MovieChat Forums > A Very Harold & Kumar 3D Christmas (2011) Discussion > HAHA... Reading Ebert's Review. He did...

HAHA... Reading Ebert's Review. He didn't WATCH the Movie.


This is all taken from one Paragraph in his(Roger Ebert's) review. Count the mistakes:

The plot: Harold ( Cho) has drifted away from Harold (Cho)


-Okay, one of those should be Kumar(Penn)

and become a successful Wall Street trader, where his office is under assault by protestors. Kumar (Penn) has split up with Vanessa and lives in the ruins of a bachelor apartment. Santa (Patton Oswalt) delivers a package for Kumar at Kumar's apartment.



-FALSE. Oswalt played a fake Santa. The REAL Santa in the movie is played by Richard Riehle. Most will probably recognize him from Office Space. It's Riehle who sent the package.

Second mistake with this sentence: the package was for Harold. Which is why Kumar delivers it to his house. If it was for Kumar, he would of stayed home and smoked it to his head and never met up with Harold.

Kumar delivers it on Christmas Eve to Harold's suburban manse, loaded with Christmas decorations to impress his Mexican father-in-law Mr. Perez (Danny Trejo), who hates Mexicans.


-The mexican father in law doesn't hate Mexicans (he and his whole family are mexicans). He hates Koreans. And Harold is Korean. (although at the end he says his dislike for Harold is for a completely different reason then him being Korean)

-Notice he says "Harold's suburban manse". The definition of a manse is a house inhabited by, or formerly inhabited by, a minister, usually used in the context of a Presbyterian, Methodist, Baptist or United Church. The implication is that the minister has been called by God and will remain until he/she is called elsewhere.

I must of missed the whole MANSE subplot.

At least his following paragraph gets the plot right. But then in the next one he says:

The movie is about the disastrous adventures of H&K as two treacherous African-American tree-vendors sell Kumar's reserved tree to someone else,


-Well that's wrong. It's HAROLD's reserved tree. And the someone else who its sold to.... That's KUMAR.

At this point, it seems Ebert has no knowledge of what happens next in the film. He sums the rest up with ETC. leaving out a pretty big subplot involving the Ukrainian gangsters trying to kill them for the remainder of the film. I guess that wasn't as important as mentioning that the christmas tree was being sold by two African Americans.

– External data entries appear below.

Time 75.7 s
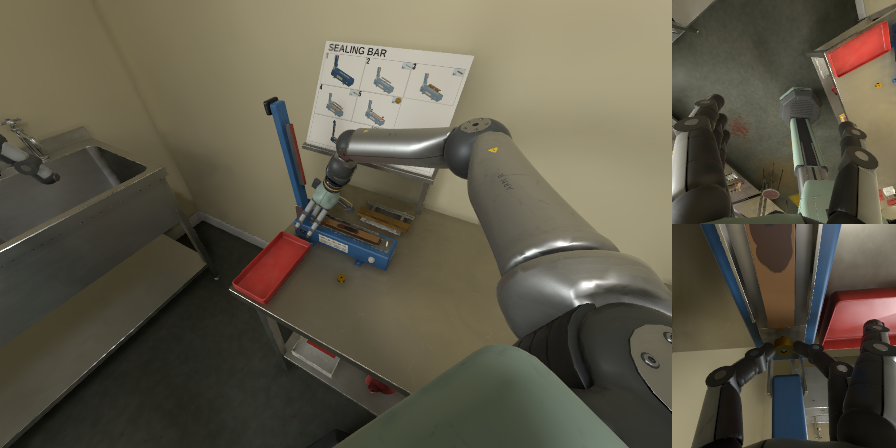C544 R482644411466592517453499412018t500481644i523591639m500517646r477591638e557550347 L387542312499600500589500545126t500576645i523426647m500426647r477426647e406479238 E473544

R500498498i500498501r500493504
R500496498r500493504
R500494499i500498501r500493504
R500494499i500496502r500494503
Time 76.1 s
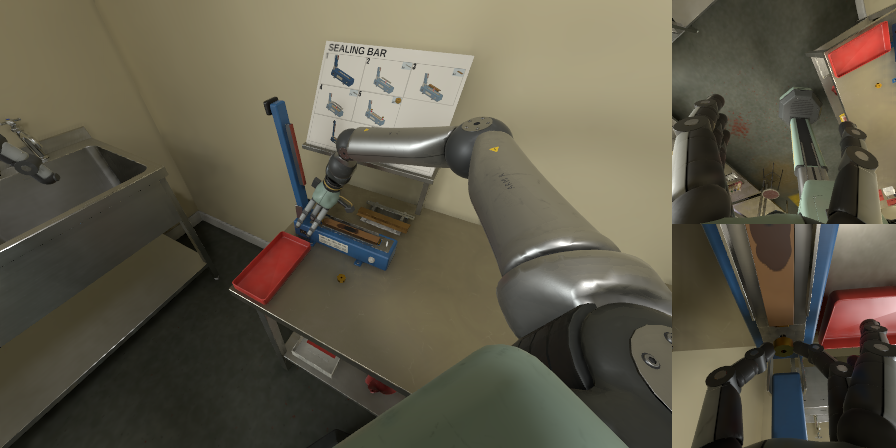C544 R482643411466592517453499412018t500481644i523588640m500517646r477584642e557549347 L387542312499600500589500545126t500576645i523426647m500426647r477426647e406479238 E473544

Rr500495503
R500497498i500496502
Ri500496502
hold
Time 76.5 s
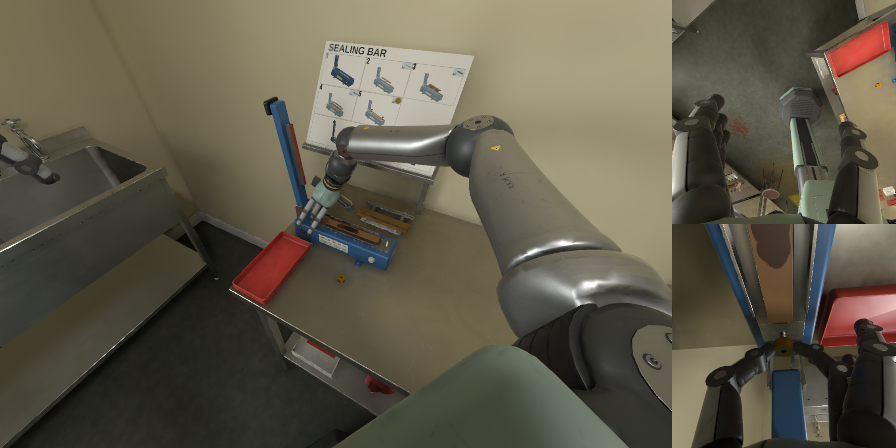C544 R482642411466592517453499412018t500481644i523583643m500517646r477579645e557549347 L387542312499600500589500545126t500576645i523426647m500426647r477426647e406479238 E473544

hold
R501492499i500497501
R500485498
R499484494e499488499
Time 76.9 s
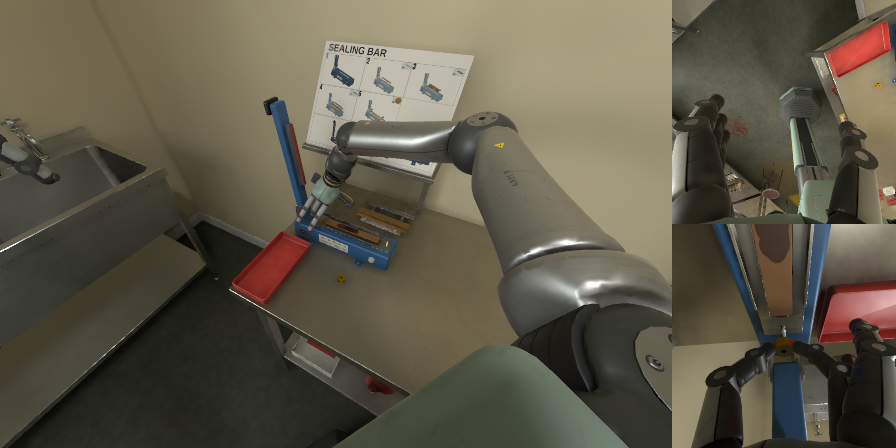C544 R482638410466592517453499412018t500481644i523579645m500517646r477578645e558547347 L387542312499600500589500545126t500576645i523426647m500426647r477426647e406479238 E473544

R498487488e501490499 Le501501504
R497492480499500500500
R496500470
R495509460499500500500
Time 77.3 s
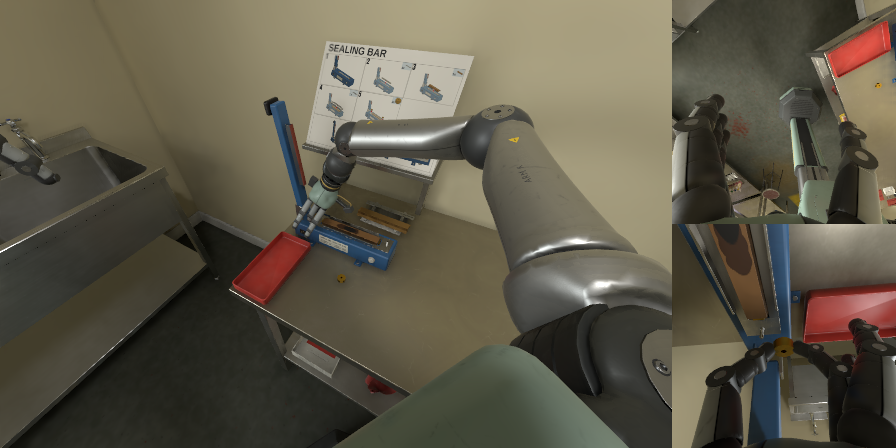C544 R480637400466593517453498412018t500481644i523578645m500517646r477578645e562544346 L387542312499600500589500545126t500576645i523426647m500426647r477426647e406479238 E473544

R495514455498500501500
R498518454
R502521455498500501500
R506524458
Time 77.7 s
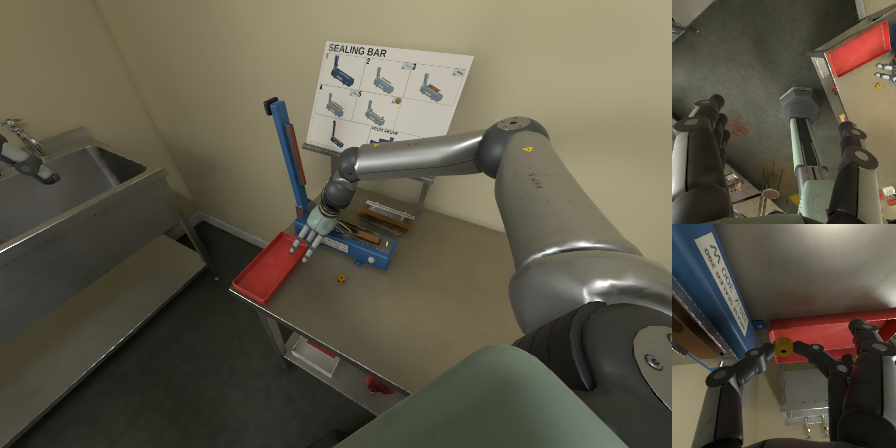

I can see leaving out the details about the pregnancy or how the movie tacks on character arcs about them maturing. I even understand leaving out NPH or the Wafflebot(which stole the show). Its not an in depth review. But the Mob part is a big chunk of the movie, even if it is completely anti-climatic.

Next paragraph

It's my suspicion that Penn and Cho have outgrown the characters, but are contractually sentenced to continue doing remakes as long as the movies make money


It's not a remake. It's a sequel. The films have a set formula but that's like saying Every Bond film is a remake because they follow a similar pattern.

It's one thing to get a laugh with a lot of baby poo thrown at an SUV window.


I don't think it was Baby poo. But i guess it could be. We didn't see who took the poo. I wonder how he can tell it's baby poo.


How the hell does a reviewer make this many mistakes? Even if he didn't watch the film, you would think he'd find a synopsis to help him.

reply

Another correction:
Maria and her father are supposed to be Colombians, not Mexicans.
Not only because the actress who portrays Maria is Colombian, but also because her father talks about his childhood in Medellin, which is a city in Colombia, strongly associated with Pablo Escobar.